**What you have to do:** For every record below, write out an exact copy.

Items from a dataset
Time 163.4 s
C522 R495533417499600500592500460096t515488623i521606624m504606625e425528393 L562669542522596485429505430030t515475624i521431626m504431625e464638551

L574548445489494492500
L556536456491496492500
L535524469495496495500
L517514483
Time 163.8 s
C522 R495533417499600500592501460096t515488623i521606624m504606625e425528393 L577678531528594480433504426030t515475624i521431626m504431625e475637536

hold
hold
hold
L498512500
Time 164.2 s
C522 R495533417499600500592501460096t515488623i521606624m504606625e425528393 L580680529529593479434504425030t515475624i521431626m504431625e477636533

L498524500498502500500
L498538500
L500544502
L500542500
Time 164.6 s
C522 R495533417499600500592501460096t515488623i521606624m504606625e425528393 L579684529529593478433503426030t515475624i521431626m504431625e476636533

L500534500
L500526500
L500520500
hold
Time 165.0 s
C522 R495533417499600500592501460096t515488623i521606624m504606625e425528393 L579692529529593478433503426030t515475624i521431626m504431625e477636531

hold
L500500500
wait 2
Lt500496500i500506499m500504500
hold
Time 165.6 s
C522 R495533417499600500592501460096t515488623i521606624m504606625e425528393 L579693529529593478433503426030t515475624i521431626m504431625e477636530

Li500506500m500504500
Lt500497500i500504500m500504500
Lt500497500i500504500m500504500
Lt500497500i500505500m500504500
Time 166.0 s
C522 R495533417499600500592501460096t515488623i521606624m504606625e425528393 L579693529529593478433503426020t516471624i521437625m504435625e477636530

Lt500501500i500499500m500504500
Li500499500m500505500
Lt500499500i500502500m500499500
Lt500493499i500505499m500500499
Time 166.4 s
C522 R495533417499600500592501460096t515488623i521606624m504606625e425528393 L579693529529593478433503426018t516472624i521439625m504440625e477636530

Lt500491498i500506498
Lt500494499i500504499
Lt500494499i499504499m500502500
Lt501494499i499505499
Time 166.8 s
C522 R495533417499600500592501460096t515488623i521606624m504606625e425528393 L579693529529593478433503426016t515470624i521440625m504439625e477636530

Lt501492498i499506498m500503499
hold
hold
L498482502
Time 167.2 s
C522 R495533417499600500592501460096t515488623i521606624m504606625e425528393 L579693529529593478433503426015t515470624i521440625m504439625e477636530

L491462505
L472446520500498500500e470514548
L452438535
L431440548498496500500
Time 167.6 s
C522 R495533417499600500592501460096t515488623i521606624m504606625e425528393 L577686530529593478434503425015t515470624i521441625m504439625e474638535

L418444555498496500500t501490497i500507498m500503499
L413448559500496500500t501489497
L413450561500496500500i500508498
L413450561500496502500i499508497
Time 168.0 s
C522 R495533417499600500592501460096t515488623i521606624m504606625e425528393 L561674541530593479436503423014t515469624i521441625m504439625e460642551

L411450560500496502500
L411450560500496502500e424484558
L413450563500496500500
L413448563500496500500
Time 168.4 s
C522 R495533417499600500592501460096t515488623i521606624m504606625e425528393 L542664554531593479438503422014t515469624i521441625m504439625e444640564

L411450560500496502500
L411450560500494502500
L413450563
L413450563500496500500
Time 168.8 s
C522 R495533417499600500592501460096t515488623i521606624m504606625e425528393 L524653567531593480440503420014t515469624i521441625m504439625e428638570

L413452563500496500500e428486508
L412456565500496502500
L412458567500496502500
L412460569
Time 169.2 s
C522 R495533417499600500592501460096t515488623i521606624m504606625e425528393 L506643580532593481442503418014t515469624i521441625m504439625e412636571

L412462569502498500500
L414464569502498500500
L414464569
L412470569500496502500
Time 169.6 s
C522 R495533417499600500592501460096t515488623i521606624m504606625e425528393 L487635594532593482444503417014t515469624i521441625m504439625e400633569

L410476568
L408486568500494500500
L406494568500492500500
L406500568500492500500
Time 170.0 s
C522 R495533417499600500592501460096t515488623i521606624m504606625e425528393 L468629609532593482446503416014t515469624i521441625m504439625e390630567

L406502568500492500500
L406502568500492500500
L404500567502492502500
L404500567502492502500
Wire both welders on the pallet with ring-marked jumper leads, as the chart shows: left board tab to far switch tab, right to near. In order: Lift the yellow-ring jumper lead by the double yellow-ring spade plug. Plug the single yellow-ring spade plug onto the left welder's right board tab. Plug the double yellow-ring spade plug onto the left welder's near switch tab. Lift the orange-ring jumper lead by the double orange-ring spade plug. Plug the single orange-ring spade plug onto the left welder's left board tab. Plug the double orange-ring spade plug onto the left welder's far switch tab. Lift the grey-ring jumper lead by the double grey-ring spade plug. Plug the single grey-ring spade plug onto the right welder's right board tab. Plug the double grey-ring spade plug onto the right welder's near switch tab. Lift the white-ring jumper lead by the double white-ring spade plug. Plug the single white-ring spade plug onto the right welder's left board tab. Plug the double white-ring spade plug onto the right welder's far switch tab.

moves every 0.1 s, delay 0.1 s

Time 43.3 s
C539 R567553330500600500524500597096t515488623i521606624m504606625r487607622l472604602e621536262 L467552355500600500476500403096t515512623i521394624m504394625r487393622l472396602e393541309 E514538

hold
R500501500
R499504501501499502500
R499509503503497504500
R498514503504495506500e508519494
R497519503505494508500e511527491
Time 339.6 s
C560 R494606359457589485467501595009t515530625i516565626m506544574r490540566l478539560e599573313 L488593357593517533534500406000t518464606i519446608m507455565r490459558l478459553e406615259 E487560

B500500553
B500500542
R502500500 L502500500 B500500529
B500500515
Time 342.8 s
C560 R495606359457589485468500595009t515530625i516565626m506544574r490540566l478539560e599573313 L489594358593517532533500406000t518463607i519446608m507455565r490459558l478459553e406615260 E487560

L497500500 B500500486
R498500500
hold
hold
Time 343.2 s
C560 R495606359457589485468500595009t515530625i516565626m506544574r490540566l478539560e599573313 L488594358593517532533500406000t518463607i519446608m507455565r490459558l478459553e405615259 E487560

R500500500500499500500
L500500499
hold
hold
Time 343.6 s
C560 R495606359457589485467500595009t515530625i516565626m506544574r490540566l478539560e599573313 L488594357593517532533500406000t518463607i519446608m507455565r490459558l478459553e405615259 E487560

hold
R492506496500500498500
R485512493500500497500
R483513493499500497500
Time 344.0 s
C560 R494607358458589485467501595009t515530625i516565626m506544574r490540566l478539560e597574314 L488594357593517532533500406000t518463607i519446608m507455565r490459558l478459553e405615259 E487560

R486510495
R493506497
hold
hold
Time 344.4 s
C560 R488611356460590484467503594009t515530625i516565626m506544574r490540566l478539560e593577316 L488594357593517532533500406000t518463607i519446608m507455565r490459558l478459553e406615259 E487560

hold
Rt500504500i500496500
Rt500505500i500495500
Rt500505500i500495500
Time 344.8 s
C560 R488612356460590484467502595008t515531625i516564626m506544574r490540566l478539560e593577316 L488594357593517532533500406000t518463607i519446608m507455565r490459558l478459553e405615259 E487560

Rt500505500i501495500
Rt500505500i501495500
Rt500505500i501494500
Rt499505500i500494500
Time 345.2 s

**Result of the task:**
Time 163.4 s
C522 R495533417499600500592500460096t515488623i521606624m504606625e425528393 L562669542522596485429505430030t515475624i521431626m504431625e464638551

L574548445489494492500
L556536456491496492500
L535524469495496495500
L517514483
Time 163.8 s
C522 R495533417499600500592501460096t515488623i521606624m504606625e425528393 L577678531528594480433504426030t515475624i521431626m504431625e475637536

hold
hold
hold
L498512500
Time 164.2 s
C522 R495533417499600500592501460096t515488623i521606624m504606625e425528393 L580680529529593479434504425030t515475624i521431626m504431625e477636533

L498524500498502500500
L498538500
L500544502
L500542500
Time 164.6 s
C522 R495533417499600500592501460096t515488623i521606624m504606625e425528393 L579684529529593478433503426030t515475624i521431626m504431625e476636533

L500534500
L500526500
L500520500
hold
Time 165.0 s
C522 R495533417499600500592501460096t515488623i521606624m504606625e425528393 L579692529529593478433503426030t515475624i521431626m504431625e477636531

hold
L500500500
wait 2
Lt500496500i500506499m500504500
hold
Time 165.6 s
C522 R495533417499600500592501460096t515488623i521606624m504606625e425528393 L579693529529593478433503426030t515475624i521431626m504431625e477636530

Li500506500m500504500
Lt500497500i500504500m500504500
Lt500497500i500504500m500504500
Lt500497500i500505500m500504500
Time 166.0 s
C522 R495533417499600500592501460096t515488623i521606624m504606625e425528393 L579693529529593478433503426020t516471624i521437625m504435625e477636530

Lt500501500i500499500m500504500
Li500499500m500505500
Lt500499500i500502500m500499500
Lt500493499i500505499m500500499
Time 166.4 s
C522 R495533417499600500592501460096t515488623i521606624m504606625e425528393 L579693529529593478433503426018t516472624i521439625m504440625e477636530

Lt500491498i500506498
Lt500494499i500504499
Lt500494499i499504499m500502500
Lt501494499i499505499
Time 166.8 s
C522 R495533417499600500592501460096t515488623i521606624m504606625e425528393 L579693529529593478433503426016t515470624i521440625m504439625e477636530

Lt501492498i499506498m500503499
hold
hold
L498482502
Time 167.2 s
C522 R495533417499600500592501460096t515488623i521606624m504606625e425528393 L579693529529593478433503426015t515470624i521440625m504439625e477636530

L491462505
L472446520500498500500e470514548
L452438535
L431440548498496500500
Time 167.6 s
C522 R495533417499600500592501460096t515488623i521606624m504606625e425528393 L577686530529593478434503425015t515470624i521441625m504439625e474638535

L418444555498496500500t501490497i500507498m500503499
L413448559500496500500t501489497
L413450561500496500500i500508498
L413450561500496502500i499508497
Time 168.0 s
C522 R495533417499600500592501460096t515488623i521606624m504606625e425528393 L561674541530593479436503423014t515469624i521441625m504439625e460642551

L411450560500496502500
L411450560500496502500e424484558
L413450563500496500500
L413448563500496500500
Time 168.4 s
C522 R495533417499600500592501460096t515488623i521606624m504606625e425528393 L542664554531593479438503422014t515469624i521441625m504439625e444640564

L411450560500496502500
L411450560500494502500
L413450563
L413450563500496500500
Time 168.8 s
C522 R495533417499600500592501460096t515488623i521606624m504606625e425528393 L524653567531593480440503420014t515469624i521441625m504439625e428638570

L413452563500496500500e428486508
L412456565500496502500
L412458567500496502500
L412460569
Time 169.2 s
C522 R495533417499600500592501460096t515488623i521606624m504606625e425528393 L506643580532593481442503418014t515469624i521441625m504439625e412636571

L412462569502498500500
L414464569502498500500
L414464569
L412470569500496502500
Time 169.6 s
C522 R495533417499600500592501460096t515488623i521606624m504606625e425528393 L487635594532593482444503417014t515469624i521441625m504439625e400633569

L410476568
L408486568500494500500
L406494568500492500500
L406500568500492500500
Time 170.0 s
C522 R495533417499600500592501460096t515488623i521606624m504606625e425528393 L468629609532593482446503416014t515469624i521441625m504439625e390630567

L406502568500492500500
L406502568500492500500
L404500567502492502500
L404500567502492502500
Wire both welders on the pallet with ring-marked jumper leads, as the chart shows: left board tab to far switch tab, right to near. In order: Lift the yellow-ring jumper lead by the double yellow-ring spade plug. Plug the single yellow-ring spade plug onto the left welder's right board tab. Plug the double yellow-ring spade plug onto the left welder's near switch tab. Lift the orange-ring jumper lead by the double orange-ring spade plug. Plug the single orange-ring spade plug onto the left welder's left board tab. Plug the double orange-ring spade plug onto the left welder's far switch tab. Lift the grey-ring jumper lead by the double grey-ring spade plug. Plug the single grey-ring spade plug onto the right welder's right board tab. Plug the double grey-ring spade plug onto the right welder's near switch tab. Lift the white-ring jumper lead by the double white-ring spade plug. Plug the single white-ring spade plug onto the right welder's left board tab. Plug the double white-ring spade plug onto the right welder's far switch tab.

moves every 0.1 s, delay 0.1 s

Time 43.3 s
C539 R567553330500600500524500597096t515488623i521606624m504606625r487607622l472604602e621536262 L467552355500600500476500403096t515512623i521394624m504394625r487393622l472396602e393541309 E514538

hold
R500501500
R499504501501499502500
R499509503503497504500
R498514503504495506500e508519494
R497519503505494508500e511527491
Time 339.6 s
C560 R494606359457589485467501595009t515530625i516565626m506544574r490540566l478539560e599573313 L488593357593517533534500406000t518464606i519446608m507455565r490459558l478459553e406615259 E487560

B500500553
B500500542
R502500500 L502500500 B500500529
B500500515
Time 342.8 s
C560 R495606359457589485468500595009t515530625i516565626m506544574r490540566l478539560e599573313 L489594358593517532533500406000t518463607i519446608m507455565r490459558l478459553e406615260 E487560

L497500500 B500500486
R498500500
hold
hold
Time 343.2 s
C560 R495606359457589485468500595009t515530625i516565626m506544574r490540566l478539560e599573313 L488594358593517532533500406000t518463607i519446608m507455565r490459558l478459553e405615259 E487560

R500500500500499500500
L500500499
hold
hold
Time 343.6 s
C560 R495606359457589485467500595009t515530625i516565626m506544574r490540566l478539560e599573313 L488594357593517532533500406000t518463607i519446608m507455565r490459558l478459553e405615259 E487560

hold
R492506496500500498500
R485512493500500497500
R483513493499500497500
Time 344.0 s
C560 R494607358458589485467501595009t515530625i516565626m506544574r490540566l478539560e597574314 L488594357593517532533500406000t518463607i519446608m507455565r490459558l478459553e405615259 E487560

R486510495
R493506497
hold
hold
Time 344.4 s
C560 R488611356460590484467503594009t515530625i516565626m506544574r490540566l478539560e593577316 L488594357593517532533500406000t518463607i519446608m507455565r490459558l478459553e406615259 E487560

hold
Rt500504500i500496500
Rt500505500i500495500
Rt500505500i500495500
Time 344.8 s
C560 R488612356460590484467502595008t515531625i516564626m506544574r490540566l478539560e593577316 L488594357593517532533500406000t518463607i519446608m507455565r490459558l478459553e405615259 E487560

Rt500505500i501495500
Rt500505500i501495500
Rt500505500i501494500
Rt499505500i500494500
Time 345.2 s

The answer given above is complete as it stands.